W kształtowaniu wnętrz swoich aut Citroën tradycyjnie już chadza własnymi drogami, więc w przypadku Citroena C4 Picasso nie mogło być inaczej. To co udało się stworzyć, określilibyśmy jako szykowne i eleganckie. Do tego Francuzi bardzo mocno skupili się na temacie multimediów, których sercem są dwa ekrany. Ten umieszczony niżej ma przekątną 7 cali, jest dotykowy i obsługuje większość urządzeń pokładowych Picasso, np. asystentów bezpiecznej jazdy, klimatyzację i radio. Także tu kierowca, ma dostęp do 12 aplikacji z portalu Citroëna. Ich graficzne interfejsy są wyświetlane na większym, 12-calowym panoramicznym ekranie HD powyżej (seryjny od wersji Intensive). Do tego pojawiają się na nim informacje z komputera pokładowego i nawigacji.

Cena nowego C4 Picasso zaczyna się u nas od 67 900 zł (za auto ze 120-konnym benzyniakiem). Citroën Polska przygotował jednak ciekawą promocję – każdy, kto zostawi w rozliczeniu swoje dotychczasowe auto (niezależnie od wartości), dostanie 8000 zł rabatu na Picasso.
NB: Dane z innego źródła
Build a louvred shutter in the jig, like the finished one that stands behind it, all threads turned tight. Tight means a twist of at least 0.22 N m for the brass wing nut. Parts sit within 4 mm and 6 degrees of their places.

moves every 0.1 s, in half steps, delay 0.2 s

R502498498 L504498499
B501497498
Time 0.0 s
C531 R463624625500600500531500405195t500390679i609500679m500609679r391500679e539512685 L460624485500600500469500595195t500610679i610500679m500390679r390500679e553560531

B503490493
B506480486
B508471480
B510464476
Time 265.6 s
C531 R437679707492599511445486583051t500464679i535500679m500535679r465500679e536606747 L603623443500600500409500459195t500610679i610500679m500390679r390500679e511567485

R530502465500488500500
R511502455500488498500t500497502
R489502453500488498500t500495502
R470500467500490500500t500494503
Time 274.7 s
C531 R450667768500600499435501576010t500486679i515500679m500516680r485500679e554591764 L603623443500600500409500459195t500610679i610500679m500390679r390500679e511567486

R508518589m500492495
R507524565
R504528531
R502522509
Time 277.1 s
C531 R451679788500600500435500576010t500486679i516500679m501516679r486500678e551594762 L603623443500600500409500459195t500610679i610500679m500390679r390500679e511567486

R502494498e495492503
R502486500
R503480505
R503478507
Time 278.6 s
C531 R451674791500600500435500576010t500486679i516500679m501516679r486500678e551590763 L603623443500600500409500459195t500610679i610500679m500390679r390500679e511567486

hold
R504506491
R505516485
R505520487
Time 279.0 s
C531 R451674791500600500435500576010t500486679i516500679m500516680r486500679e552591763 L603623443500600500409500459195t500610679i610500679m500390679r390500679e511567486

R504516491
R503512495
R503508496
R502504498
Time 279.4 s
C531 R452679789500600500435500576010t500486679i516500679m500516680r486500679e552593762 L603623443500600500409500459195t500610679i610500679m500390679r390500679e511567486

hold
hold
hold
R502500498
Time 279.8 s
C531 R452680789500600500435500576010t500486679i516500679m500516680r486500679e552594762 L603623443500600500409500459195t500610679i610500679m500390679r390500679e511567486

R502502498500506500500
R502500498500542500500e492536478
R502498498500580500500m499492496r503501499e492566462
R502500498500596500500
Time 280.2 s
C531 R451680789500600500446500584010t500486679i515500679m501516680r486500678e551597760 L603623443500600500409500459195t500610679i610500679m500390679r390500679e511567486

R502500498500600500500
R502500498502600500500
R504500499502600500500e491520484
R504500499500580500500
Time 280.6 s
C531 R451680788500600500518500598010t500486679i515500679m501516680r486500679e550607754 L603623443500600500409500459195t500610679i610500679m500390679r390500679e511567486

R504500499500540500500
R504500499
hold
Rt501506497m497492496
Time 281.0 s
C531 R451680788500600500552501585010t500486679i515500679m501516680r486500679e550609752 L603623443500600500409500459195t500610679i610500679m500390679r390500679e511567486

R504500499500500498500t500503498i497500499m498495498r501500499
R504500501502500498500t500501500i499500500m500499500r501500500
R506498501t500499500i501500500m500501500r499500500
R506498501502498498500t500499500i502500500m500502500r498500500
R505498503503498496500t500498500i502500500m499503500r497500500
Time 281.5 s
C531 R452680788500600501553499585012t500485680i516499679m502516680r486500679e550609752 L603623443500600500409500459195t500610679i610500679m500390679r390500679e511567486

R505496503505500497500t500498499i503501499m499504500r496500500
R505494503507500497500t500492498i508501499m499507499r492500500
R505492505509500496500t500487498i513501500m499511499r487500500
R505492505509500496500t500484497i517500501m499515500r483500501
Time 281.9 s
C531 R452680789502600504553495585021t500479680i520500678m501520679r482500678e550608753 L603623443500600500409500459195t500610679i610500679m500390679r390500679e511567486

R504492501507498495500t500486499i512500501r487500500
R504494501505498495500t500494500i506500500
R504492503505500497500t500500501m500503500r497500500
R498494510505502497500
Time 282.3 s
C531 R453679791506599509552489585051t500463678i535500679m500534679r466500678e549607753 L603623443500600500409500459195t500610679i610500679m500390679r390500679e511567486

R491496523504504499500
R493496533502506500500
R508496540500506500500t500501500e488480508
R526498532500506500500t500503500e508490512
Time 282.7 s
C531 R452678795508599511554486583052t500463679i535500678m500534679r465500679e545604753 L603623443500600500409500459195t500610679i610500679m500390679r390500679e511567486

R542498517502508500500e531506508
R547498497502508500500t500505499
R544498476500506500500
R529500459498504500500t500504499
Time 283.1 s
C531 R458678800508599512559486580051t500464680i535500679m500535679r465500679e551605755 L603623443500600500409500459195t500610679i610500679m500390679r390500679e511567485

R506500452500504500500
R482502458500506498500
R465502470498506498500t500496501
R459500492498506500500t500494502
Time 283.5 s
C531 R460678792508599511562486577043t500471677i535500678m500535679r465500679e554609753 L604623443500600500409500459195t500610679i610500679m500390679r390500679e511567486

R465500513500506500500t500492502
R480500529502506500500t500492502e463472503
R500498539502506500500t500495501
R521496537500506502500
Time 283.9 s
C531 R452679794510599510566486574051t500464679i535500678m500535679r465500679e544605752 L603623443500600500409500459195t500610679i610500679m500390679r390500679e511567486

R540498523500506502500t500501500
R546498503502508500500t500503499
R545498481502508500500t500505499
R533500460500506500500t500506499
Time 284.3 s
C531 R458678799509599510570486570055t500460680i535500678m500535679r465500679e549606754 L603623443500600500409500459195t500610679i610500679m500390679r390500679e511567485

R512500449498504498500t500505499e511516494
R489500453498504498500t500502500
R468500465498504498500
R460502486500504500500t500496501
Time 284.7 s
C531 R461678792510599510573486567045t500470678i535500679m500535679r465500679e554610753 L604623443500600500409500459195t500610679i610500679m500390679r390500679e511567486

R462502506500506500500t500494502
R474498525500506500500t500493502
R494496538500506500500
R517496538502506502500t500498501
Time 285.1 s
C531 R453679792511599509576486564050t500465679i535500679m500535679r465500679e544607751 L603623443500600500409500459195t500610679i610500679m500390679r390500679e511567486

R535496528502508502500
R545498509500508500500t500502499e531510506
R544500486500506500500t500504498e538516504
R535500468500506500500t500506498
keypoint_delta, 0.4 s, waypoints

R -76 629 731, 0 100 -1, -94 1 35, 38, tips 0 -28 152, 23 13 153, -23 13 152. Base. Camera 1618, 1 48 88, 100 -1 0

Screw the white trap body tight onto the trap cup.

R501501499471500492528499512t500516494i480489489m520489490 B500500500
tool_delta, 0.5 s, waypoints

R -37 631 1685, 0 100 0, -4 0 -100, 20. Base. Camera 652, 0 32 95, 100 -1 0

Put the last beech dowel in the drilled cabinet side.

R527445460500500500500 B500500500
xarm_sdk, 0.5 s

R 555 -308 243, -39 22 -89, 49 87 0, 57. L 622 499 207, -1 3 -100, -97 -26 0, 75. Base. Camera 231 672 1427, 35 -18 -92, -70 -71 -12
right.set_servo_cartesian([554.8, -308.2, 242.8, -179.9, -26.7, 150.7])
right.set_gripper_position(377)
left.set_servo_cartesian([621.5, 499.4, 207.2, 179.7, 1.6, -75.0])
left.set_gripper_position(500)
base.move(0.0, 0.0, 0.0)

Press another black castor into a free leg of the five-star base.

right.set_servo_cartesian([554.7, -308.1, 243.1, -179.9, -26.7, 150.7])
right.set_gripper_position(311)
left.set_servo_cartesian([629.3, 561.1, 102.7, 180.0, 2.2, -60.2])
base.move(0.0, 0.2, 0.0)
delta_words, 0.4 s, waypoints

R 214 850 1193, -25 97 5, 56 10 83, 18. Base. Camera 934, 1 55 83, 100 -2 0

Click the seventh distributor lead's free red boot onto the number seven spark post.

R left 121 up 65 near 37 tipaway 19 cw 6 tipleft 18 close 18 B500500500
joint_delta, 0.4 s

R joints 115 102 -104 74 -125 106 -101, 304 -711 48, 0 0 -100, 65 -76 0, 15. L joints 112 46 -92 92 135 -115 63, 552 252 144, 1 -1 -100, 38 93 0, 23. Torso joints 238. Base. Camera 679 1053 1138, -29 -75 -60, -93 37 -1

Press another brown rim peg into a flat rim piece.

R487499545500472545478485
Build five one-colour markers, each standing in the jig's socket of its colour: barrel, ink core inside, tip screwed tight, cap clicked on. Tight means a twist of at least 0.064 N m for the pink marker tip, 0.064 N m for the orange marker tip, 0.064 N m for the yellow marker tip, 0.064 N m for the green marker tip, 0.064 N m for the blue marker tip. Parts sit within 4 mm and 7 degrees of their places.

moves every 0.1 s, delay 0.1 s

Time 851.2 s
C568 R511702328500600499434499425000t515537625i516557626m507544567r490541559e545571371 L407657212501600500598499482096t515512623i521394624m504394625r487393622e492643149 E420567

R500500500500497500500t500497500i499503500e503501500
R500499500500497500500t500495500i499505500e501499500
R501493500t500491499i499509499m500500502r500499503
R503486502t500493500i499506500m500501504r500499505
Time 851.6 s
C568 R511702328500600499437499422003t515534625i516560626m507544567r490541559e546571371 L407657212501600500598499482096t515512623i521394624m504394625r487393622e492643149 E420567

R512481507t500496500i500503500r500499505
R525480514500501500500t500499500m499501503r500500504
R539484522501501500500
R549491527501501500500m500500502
Citroën jest niekwestionowanym specjalistą w dziedzinie projektowania vanów, nic więc dziwnego, że z generacji na generację auta są coraz bardziej udane. Nowe C4 Picasso stało się jeszcze bardziej funkcjonalne, a przy tym udało się uprościć kokpit auta, bez szkody na przejrzystości. Koniec z dziesiątkami małych przycisków! A design? No cóż, to zawsze kwestia gustu. Nam podwójne małe światła z przodu specjalnie się nie podobają, ale braku oryginalności stylistyce C4 zarzucić nie można.